Large diffs are not rendered by default.

15 changes: 14 additions & 1 deletion CodeEntropy/config/runtime.py
Original file line number Diff line number Diff line change
Expand Up @@ -33,6 +33,7 @@
from rich.text import Text

from CodeEntropy.config.argparse import ConfigResolver
from CodeEntropy.core.dask_clusters import HPCDaskManager
from CodeEntropy.core.logging import LoggingConfig
from CodeEntropy.entropy.workflow import EntropyWorkflow
from CodeEntropy.levels.dihedrals import ConformationStateBuilder
Expand Down Expand Up @@ -223,8 +224,9 @@ def run_entropy_workflow(self) -> None:

This method:
- Sets up logging and prints the splash screen
- Loads YAML config from CWD and parses CLI args
- Loads YAML configuration from CWD and parses CLI args
- Merges args with YAML per-run config
- Optionally submits a master SLURM job and exits
- Builds the MDAnalysis Universe (with optional force merging)
- Validates user parameters
- Constructs dependencies and executes EntropyWorkflow
Expand Down Expand Up @@ -256,6 +258,16 @@ def run_entropy_workflow(self) -> None:

args = self._config_manager.resolve(args, run_config)

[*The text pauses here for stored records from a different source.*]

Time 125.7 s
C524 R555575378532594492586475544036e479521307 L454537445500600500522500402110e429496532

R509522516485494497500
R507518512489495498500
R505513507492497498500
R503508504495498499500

if getattr(args, "submit", False):
if os.environ.get("CODEENTROPY_SUBMITTED_JOB") == "1":
run_logger.info(
"Already running inside submitted SLURM job; "
"continuing workflow."
)
else:
HPCDaskManager(args).submit_master()
return

log_level = (
logging.DEBUG if getattr(args, "verbose", False) else logging.INFO
)
Expand Down Expand Up @@ -298,6 +310,7 @@ def run_entropy_workflow(self) -> None:
except Exception:
logger.error("Run arguments at failure could not be serialized")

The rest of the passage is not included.